Dr. Michael Har-Noy of Immunovative Therapies, a biotech
company founded in Israel in 2004, says that a common misconception is that
cancer is a disease of the weakened immune system.
Dr. Michael Har-Noy
explains that when a normal cell becomes a tumor cell, changes occurring in the
expression of surface antigens give rise to tumor associated antigens (TAAs)
that theoretically could be detected by one’s immune system. Ehrlich, in 1909,
first proposed that one’s immune system protected against cancer, a concept
adapted in the 1950s by Lewis Thomas and then later by Sir Macfarlane Burnet,
who proposed that a patient’s immune system had a “surveillance” mechanism for
tracking down and killing precancerous and cancerous cells. The basis of this
hypothesis is that tumors constantly arise in one’s body and that one’s immune
system must recognize and destroy cells that have TAAs on their surface.
This theory goes on to predict that in cases where the
patient’s immune system is suppressed, the surveillance mechanism is then
compromised, and the cancer cells grow out of control and clinical disease
becomes detectable. This is the theory behind the concept that the patient’s
immune system in cancer cases is weak, and that this immune system must be
reinforced to attack the cancer effectively.
Dr. Michael
Har-Noy and Immunovative Theories believe that there is, however much
evidence to the contrary. While a small number of the rarer cancers occur in
immune compromised individuals, most human malignant tumors are found in
patients with intact immune systems. Also, many cancers, especially epithelial
cell tumors, have a significant component of inflammatory cells. This includes
diverse leukocyte infiltrates of macrophages, neutrophils, eosinophils, and
mast cells, frequently in the presence of lymphocytes. Malignant tumors are typically
densely infiltrated with immune cells, which argues against inadequate immune
system recognition of TAAs.
Furthermore, many previous attempts to bolster the normal
immune response enhanced rather than suppressed growth of the cancer. For
example, in mice, a newly induced tumor of both mesenchymal and epithelial
origin grows faster if it precipitates a reaction from the patient’s immune
system. Highly immunogenic cancers left undisturbed in their original hosts
often grow faster than tumors that stimulate little or no immune response.
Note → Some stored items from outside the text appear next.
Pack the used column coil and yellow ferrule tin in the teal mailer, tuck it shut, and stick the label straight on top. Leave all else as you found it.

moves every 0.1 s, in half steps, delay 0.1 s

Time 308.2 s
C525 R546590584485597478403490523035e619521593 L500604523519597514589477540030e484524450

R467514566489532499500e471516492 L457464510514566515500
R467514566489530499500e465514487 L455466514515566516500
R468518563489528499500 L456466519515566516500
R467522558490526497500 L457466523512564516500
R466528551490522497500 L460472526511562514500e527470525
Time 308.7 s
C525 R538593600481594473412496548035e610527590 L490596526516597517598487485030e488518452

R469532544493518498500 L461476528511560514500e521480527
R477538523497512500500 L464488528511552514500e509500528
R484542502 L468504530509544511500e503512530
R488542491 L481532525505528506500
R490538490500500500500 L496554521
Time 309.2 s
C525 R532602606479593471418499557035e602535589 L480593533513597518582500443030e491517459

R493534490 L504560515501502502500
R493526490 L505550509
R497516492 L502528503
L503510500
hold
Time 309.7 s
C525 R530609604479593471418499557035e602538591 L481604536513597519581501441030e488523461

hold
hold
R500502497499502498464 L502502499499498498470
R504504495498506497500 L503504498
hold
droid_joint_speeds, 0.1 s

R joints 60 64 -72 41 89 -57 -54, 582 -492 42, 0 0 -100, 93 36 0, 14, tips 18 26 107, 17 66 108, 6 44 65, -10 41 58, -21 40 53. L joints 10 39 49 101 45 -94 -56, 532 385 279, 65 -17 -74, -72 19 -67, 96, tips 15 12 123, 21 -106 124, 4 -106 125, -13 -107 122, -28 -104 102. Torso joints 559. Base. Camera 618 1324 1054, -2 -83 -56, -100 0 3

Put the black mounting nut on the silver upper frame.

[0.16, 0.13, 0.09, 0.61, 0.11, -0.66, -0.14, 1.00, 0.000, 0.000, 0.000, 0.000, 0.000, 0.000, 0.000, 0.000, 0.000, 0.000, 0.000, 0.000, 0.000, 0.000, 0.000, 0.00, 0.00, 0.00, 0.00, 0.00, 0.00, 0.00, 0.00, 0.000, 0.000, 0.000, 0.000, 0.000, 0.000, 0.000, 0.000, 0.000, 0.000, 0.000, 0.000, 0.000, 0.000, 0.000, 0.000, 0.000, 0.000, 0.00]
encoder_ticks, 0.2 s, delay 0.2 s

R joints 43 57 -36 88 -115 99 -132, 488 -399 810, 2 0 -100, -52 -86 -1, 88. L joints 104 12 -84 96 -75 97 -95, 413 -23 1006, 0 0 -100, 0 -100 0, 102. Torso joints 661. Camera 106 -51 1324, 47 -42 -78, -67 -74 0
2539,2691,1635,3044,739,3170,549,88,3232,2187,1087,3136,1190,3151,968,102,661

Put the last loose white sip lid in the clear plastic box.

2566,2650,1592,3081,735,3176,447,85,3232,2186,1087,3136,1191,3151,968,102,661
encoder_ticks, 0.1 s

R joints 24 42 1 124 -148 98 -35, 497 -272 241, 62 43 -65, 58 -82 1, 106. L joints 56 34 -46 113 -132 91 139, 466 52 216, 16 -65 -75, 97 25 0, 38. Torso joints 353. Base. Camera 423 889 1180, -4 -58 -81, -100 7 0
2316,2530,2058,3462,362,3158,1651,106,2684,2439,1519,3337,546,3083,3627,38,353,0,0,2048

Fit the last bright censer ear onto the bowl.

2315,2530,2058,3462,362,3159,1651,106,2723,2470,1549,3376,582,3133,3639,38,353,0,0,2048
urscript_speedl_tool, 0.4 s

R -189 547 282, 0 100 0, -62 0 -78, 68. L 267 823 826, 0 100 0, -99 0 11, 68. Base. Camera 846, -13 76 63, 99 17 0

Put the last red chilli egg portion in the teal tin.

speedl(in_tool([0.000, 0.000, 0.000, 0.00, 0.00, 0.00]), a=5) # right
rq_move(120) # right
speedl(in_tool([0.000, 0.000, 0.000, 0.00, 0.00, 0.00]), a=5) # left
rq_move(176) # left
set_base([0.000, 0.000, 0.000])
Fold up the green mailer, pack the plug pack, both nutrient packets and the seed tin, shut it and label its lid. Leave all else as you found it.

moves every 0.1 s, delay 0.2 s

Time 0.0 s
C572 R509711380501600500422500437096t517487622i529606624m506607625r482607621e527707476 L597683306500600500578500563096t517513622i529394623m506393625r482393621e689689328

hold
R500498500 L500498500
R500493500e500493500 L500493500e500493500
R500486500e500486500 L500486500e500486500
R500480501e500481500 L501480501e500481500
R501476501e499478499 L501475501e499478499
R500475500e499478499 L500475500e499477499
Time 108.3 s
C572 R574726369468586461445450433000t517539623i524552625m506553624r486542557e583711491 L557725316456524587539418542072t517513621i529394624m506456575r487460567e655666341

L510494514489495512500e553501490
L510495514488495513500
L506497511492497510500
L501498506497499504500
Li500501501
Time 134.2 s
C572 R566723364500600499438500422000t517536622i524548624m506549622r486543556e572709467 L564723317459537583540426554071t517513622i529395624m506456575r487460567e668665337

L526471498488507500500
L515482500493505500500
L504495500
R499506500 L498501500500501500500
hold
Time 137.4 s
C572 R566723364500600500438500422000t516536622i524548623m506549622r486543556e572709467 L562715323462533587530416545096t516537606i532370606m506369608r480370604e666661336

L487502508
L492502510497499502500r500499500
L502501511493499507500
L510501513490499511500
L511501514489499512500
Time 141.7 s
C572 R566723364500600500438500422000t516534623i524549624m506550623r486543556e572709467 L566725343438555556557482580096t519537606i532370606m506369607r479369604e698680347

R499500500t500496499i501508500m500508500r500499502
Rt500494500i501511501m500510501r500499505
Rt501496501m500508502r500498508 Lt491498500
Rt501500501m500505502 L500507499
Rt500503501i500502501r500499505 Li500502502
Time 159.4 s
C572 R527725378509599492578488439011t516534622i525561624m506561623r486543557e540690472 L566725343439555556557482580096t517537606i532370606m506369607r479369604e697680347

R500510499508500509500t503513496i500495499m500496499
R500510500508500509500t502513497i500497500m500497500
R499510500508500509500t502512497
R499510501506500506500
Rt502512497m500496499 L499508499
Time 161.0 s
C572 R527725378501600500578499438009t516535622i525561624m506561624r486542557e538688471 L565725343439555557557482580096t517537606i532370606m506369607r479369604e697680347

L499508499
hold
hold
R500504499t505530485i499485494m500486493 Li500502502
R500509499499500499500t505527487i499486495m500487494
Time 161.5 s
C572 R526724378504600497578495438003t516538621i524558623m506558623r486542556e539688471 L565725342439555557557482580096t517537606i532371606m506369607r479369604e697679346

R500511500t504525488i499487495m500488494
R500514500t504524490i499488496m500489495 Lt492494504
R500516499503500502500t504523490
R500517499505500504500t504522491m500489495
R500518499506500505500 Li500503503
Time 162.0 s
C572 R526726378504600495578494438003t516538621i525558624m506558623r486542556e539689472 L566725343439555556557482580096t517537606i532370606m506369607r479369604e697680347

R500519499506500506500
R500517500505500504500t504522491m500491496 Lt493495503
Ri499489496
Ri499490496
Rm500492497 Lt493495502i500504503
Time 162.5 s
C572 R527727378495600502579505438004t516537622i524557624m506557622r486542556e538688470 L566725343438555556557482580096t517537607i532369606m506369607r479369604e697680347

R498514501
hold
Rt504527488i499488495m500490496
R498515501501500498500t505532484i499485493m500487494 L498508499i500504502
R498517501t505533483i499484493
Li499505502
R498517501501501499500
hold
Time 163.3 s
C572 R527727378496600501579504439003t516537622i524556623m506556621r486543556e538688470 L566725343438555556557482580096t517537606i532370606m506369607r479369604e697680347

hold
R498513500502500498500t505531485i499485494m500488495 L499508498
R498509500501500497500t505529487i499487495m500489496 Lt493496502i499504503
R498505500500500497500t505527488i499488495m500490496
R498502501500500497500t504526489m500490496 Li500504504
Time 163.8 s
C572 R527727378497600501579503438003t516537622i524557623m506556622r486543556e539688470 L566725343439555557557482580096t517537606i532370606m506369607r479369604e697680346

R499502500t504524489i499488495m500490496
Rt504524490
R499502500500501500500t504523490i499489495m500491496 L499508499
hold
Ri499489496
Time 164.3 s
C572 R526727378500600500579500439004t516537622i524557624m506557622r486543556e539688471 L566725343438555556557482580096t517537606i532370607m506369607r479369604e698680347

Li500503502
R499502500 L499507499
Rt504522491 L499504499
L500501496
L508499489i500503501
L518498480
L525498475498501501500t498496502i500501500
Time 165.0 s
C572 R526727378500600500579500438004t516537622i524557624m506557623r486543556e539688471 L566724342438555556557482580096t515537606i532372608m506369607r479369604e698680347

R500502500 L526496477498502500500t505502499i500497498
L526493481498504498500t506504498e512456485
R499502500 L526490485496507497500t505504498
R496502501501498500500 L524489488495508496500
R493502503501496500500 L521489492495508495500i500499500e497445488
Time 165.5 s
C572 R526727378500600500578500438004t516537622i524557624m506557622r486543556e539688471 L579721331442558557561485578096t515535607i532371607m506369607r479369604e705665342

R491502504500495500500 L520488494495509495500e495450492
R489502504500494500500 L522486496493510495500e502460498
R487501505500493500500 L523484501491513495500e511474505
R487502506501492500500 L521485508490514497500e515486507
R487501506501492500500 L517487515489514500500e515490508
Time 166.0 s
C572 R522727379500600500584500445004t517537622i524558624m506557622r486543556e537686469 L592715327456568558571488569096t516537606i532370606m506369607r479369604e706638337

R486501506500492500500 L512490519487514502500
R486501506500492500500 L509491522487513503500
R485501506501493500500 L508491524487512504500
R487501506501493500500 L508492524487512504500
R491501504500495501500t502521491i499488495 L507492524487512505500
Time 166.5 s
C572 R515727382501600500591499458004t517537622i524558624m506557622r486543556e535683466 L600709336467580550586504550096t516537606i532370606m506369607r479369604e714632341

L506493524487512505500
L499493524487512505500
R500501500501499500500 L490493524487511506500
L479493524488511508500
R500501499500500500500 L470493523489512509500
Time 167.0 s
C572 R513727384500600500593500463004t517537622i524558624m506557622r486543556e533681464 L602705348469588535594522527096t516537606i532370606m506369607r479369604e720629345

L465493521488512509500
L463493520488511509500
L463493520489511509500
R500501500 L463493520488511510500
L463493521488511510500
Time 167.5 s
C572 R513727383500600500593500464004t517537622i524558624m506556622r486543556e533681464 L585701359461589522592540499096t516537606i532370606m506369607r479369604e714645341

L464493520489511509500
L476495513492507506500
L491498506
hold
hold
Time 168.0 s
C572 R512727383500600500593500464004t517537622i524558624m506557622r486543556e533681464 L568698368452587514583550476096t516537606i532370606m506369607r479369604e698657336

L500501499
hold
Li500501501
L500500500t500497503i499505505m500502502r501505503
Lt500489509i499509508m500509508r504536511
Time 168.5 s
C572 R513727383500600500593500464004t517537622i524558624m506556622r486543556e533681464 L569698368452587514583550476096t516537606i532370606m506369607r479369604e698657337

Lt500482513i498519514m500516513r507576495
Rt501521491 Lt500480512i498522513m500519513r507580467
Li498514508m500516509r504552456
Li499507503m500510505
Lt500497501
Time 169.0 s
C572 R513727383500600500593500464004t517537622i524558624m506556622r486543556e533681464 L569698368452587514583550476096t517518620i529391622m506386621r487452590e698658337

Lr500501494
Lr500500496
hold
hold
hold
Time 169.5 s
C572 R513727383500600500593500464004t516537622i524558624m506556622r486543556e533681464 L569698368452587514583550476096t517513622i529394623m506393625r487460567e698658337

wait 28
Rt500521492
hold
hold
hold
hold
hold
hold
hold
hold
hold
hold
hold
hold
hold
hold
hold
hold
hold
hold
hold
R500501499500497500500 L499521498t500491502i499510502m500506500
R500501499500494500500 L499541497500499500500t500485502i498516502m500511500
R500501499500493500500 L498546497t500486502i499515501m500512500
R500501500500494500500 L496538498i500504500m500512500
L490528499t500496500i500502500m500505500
Therefore, the idea that tumors are “invisible” to the patient’s immune system
and that this immune system needs to be augmented appears to be incorrect.
The problem may be that the patient’s immune response to the
tumor is the wrong kind of response. Dr. Michael Har-Noy and his team
at Immunovative Theories believe that in attempting to boost an immunologic
response that has already failed to protect the patient against cancer, tumor
growth may be enhanced rather than suppressed. This is probably why most
immunologic cancer treatments to date have been ineffective.